BackgroundA short, urgent Davidic plea, nearly identical to Psalm 40:13-17, separated out and given its own use in Israel's worship.
Psalm 70: Make Haste, O God
For the choirmaster. Of David. For remembrance.
By Bea Zalel
Psalm 70
For the choirmaster. Of David. For remembrance.
- Make haste, O God, to deliver me! Hurry, O LORD, to help me!
- May those who seek my life be ashamed and confounded; may those who wish me harm be repelled and humiliated.
- May those who say, “Aha, aha!” retreat because of their shame.
- May all who seek You rejoice and be glad in You; may those who love Your salvation always say, “Let God be magnified!”

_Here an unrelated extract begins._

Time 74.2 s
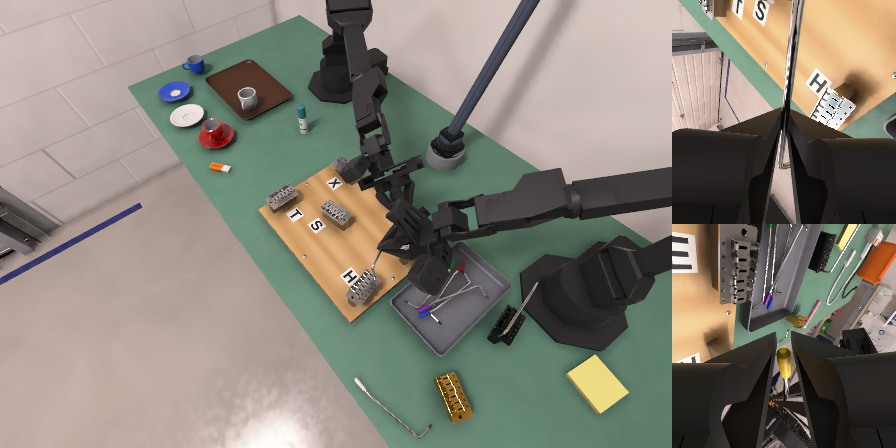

- But I am poor and needy; hurry to me, O God. You are my help and my deliverer; O LORD, do not delay.
Theme
Psalm 70 is the shortest cry for help in this stretch of the Psalter; it is almost word-for-word a republished version of Psalm 40:13-17. That repetition is not a copy-paste error. In ancient liturgy, urgent material was sometimes detached from a longer composition and given its own song, the way a single chorus can be lifted out of a longer hymn for moments when only the chorus is bearable. The superscription's odd Hebrew phrase "lehazkir" ("for remembrance" or "to bring to remembrance") may indicate this psalm was used with the memorial portion of certain offerings, the moment when a worshiper was asking God to remember him by name.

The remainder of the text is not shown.